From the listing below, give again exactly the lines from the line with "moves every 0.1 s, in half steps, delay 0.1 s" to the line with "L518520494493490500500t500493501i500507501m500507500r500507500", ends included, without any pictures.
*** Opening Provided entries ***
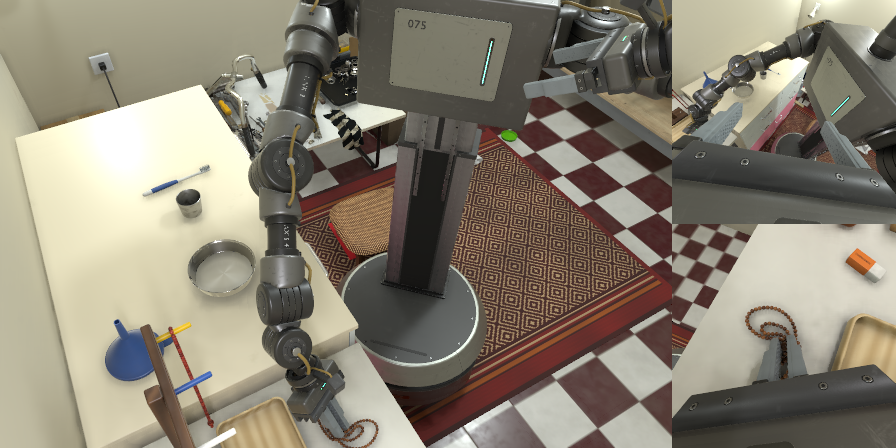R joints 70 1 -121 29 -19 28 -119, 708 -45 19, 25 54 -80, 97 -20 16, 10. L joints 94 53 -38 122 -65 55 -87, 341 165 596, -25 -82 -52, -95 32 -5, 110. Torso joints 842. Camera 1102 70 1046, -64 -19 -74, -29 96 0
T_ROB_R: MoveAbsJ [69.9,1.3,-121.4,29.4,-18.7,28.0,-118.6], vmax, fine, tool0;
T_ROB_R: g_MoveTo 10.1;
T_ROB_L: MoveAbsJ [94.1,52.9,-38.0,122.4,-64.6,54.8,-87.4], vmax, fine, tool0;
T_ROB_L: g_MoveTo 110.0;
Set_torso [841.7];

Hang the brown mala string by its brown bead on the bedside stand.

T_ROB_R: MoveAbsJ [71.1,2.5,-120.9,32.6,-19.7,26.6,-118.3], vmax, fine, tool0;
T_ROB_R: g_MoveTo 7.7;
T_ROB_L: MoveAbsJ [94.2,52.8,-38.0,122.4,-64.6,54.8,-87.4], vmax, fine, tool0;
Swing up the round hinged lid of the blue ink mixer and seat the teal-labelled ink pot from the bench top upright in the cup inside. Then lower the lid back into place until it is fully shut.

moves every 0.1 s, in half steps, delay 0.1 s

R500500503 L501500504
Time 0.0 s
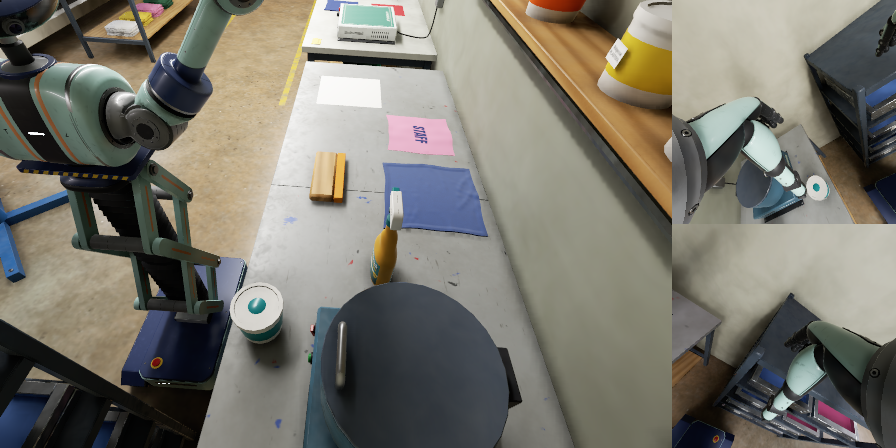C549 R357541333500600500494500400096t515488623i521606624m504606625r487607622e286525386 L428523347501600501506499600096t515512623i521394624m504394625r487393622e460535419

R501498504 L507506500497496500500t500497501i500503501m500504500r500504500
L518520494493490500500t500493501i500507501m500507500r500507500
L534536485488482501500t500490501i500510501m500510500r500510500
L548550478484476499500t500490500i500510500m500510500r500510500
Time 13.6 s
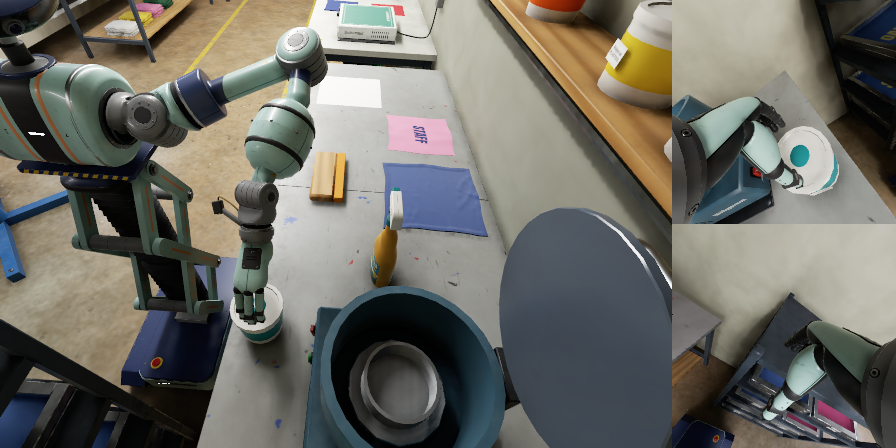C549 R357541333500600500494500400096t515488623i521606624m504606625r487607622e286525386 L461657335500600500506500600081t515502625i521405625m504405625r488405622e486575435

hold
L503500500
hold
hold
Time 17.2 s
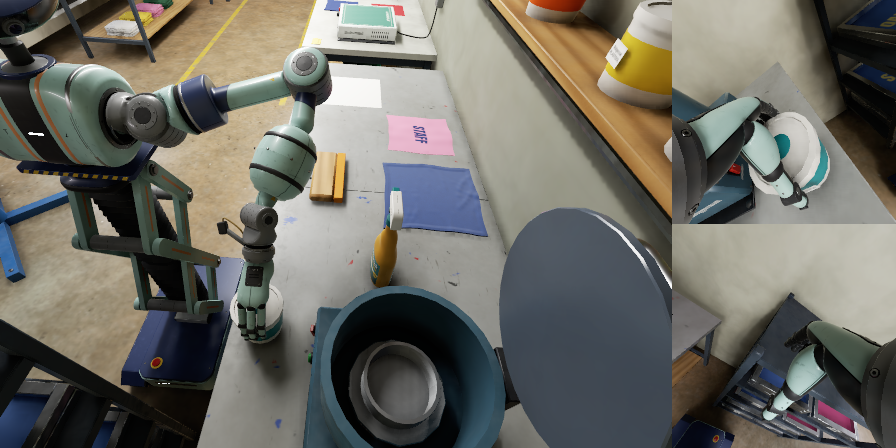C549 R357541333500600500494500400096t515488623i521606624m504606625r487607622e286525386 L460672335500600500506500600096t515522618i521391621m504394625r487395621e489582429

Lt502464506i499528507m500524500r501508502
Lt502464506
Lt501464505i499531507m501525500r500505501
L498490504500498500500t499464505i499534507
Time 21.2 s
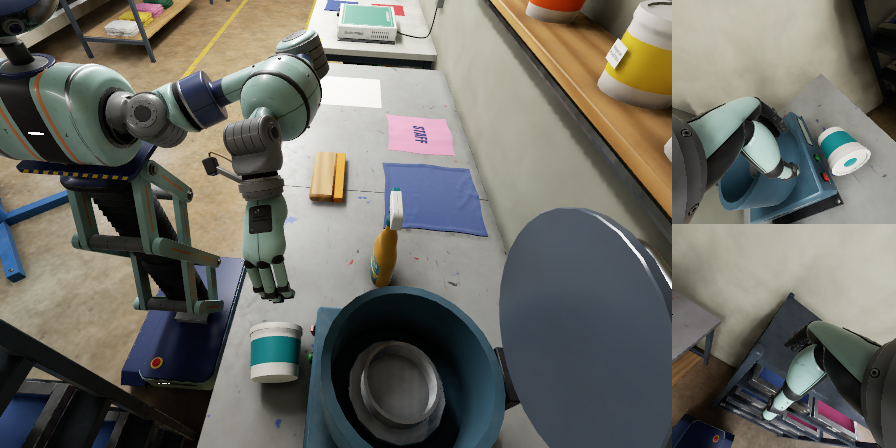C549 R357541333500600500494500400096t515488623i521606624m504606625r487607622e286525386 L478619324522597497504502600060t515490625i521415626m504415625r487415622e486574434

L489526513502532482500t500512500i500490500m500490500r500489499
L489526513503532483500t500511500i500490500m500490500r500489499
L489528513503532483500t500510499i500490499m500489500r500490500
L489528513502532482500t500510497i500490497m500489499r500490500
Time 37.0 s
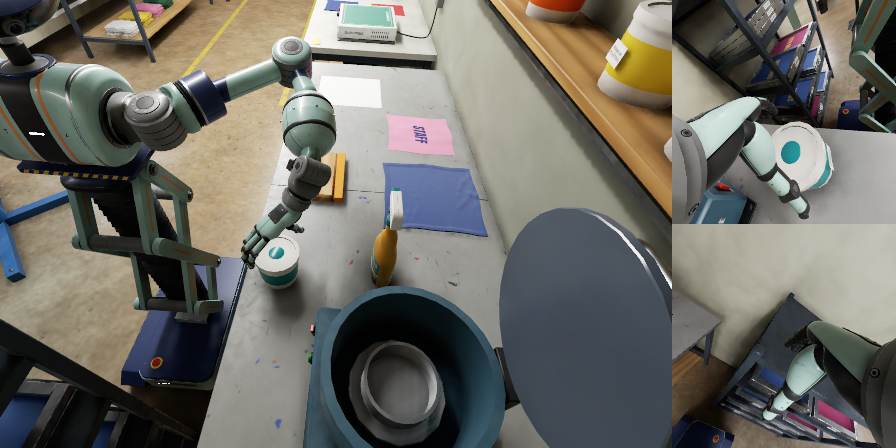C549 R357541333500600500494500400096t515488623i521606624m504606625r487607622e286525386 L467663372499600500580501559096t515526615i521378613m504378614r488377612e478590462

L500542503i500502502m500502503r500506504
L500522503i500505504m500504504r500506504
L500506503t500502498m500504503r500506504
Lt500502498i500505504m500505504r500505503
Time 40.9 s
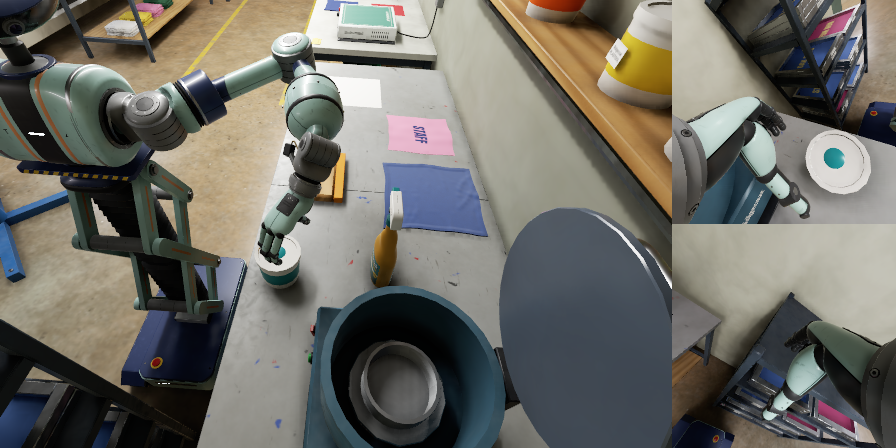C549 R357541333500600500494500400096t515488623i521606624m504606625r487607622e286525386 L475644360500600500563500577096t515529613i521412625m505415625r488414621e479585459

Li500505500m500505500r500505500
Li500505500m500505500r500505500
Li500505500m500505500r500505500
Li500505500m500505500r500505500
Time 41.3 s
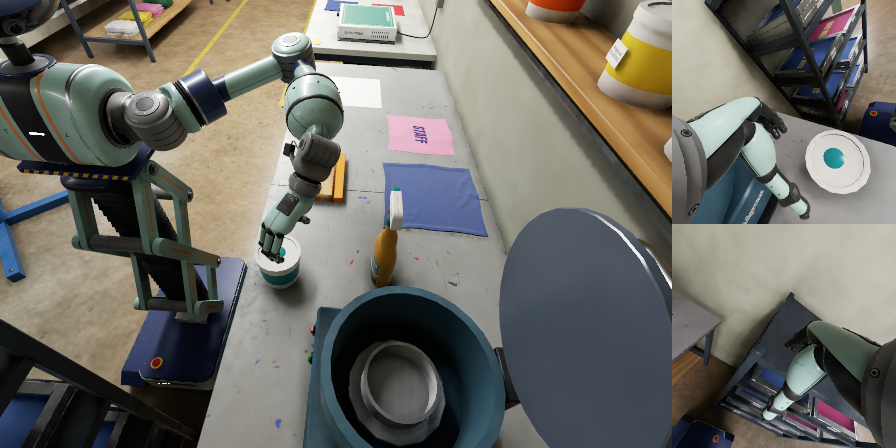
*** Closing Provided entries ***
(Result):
moves every 0.1 s, in half steps, delay 0.1 s

R500500503 L501500504
Time 0.0 s
C549 R357541333500600500494500400096t515488623i521606624m504606625r487607622e286525386 L428523347501600501506499600096t515512623i521394624m504394625r487393622e460535419

R501498504 L507506500497496500500t500497501i500503501m500504500r500504500
L518520494493490500500t500493501i500507501m500507500r500507500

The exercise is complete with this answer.